On January 23, 2018, the Company received notice (the Notice) from the Nasdaq Stock Market LLC (Nasdaq) that the Company was not in compliance with Nasdaq Listing Rule 5550(a)(2), as the minimum bid price of the Company’s common stock had been below $1.00 per share for 30 consecutive business days. On May 24, 2018, the Company implemented a one-for-five reverse split of its issued and outstanding shares of the Company’s common stock (the Reverse Stock Split), as authorized at the annual meeting of stockholders on May 23, 2018. The Reverse Stock Split became effective on May 24, 2018 at 5:00 pm and the Company’s common stock began trading on Nasdaq on a post-split basis at the open of business on May 25, 2018. As of a result of the Reverse Stock Split, every five shares of the Company’s issued and outstanding common stock were combined into one share of its common stock, except to the extent that the Reverse Stock Split resulted in any of the Company’s stockholders owning a fractional share, which was rounded up to the next highest whole share. In connection with the Reverse Stock Split, there was no change in the nominal par value per share of $0.001. The Reverse Stock Split was effectuated in order to increase the per share trading price of the Company’s common stock to satisfy the $1.00 minimum bid price requirement for continued listing on Nasdaq. On June 11, 2018, the Company received written notice from Nasdaq notifying the Company that the closing bid price of the Company's common stock had been at $1.00 per share or greater for a minimum of ten consecutive business days and accordingly, the Company had regained compliance with Nasdaq Listing Rule 5550(a)(2). All share and per share amounts of common stock, options and warrants in the accompanying financial statements and related notes, have been restated for all periods to give retroactive effect to the Reverse Stock Split. Accordingly, the Condensed Consolidated Statement of Stockholders’ Equity reflects the impact of the Reverse Stock Split by reclassifying from “Common Stock” to “Additional paid-in capital” an amount equal to the par value of the decreased shares resulting from the Reverse Stock Split.
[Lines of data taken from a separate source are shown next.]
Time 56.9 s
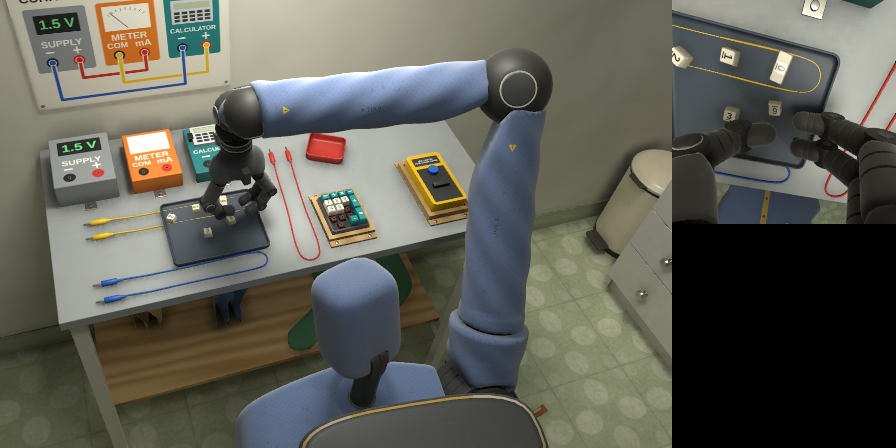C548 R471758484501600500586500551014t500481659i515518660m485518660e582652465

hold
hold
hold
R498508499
Nasdaq has the authority, pursuant to Nasdaq Listing Rule 5550(b)(1), to delist the Company’s common stock if its stockholders’ equity falls below $2.5 million. As of September 30, 2018, the Company’s stockholders’ equity was approximately $10.2 million. If the Company’s stockholders’ equity is hereafter reduced below $2.5 million as a result of operating losses or for other reasons, the Company will fail to meet Nasdaq’s stockholders’ equity requirement. If that occurs, or if the Company is unable to demonstrate to Nasdaq’s satisfaction that it will be able to sustain compliance with this requirement, Nasdaq may delist the Company’s common stock. In addition, even if the Company regains technical compliance with the stockholders’ equity requirement, it will have to continue to meet other objective and subjective listing requirements to continue to be listed on Nasdaq, including the requirement that the Company’s common stock continues to trade above $1.00.

The Company is actively monitoring its stockholders’ equity and will consider any and all options available to it to maintain compliance. There can be no assurance, however, that the Company will be able to maintain compliance and meet Nasdaq’s minimum stockholders’ equity requirements.